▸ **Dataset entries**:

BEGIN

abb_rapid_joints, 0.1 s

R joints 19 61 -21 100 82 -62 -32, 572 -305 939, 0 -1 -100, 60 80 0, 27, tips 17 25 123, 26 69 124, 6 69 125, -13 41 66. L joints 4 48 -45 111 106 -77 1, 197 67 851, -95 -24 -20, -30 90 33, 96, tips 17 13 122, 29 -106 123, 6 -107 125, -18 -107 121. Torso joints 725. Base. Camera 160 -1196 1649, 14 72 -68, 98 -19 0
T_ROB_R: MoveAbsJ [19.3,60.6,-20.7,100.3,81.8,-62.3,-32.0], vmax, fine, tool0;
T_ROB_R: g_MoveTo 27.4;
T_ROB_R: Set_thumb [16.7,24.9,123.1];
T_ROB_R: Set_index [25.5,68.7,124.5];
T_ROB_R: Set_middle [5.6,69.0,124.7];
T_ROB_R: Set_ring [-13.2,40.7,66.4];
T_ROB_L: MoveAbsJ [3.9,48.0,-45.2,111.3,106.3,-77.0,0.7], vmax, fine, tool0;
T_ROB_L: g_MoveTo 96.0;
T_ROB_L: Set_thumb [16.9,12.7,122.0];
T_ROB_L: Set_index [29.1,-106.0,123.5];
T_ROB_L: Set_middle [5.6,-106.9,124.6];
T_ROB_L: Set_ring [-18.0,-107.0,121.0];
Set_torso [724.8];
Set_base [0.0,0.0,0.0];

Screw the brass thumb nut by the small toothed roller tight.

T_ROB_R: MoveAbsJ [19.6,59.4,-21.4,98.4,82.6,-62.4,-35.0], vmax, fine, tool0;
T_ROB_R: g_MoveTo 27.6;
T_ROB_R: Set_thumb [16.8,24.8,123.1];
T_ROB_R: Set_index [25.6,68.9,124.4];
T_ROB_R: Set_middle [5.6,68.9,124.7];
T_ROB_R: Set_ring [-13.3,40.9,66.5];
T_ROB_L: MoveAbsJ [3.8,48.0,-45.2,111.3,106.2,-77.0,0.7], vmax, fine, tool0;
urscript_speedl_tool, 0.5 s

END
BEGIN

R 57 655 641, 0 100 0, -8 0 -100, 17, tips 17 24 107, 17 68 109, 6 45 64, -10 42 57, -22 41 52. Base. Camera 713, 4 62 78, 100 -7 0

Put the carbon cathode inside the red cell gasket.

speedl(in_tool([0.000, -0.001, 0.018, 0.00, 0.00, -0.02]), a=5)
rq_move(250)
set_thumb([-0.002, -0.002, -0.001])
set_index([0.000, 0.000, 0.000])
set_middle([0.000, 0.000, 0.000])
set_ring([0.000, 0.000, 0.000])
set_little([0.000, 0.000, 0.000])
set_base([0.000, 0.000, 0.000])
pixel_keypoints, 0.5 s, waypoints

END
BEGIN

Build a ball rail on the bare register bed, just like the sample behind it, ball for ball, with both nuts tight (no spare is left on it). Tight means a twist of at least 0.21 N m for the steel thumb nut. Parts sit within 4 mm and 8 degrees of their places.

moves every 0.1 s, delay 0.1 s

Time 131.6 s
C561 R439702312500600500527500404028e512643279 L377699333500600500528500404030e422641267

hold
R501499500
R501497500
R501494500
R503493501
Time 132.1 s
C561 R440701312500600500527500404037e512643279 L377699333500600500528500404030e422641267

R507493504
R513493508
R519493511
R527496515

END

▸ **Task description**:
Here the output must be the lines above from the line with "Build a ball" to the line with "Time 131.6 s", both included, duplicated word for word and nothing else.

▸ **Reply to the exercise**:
Build a ball rail on the bare register bed, just like the sample behind it, ball for ball, with both nuts tight (no spare is left on it). Tight means a twist of at least 0.21 N m for the steel thumb nut. Parts sit within 4 mm and 8 degrees of their places.

moves every 0.1 s, delay 0.1 s

Time 131.6 s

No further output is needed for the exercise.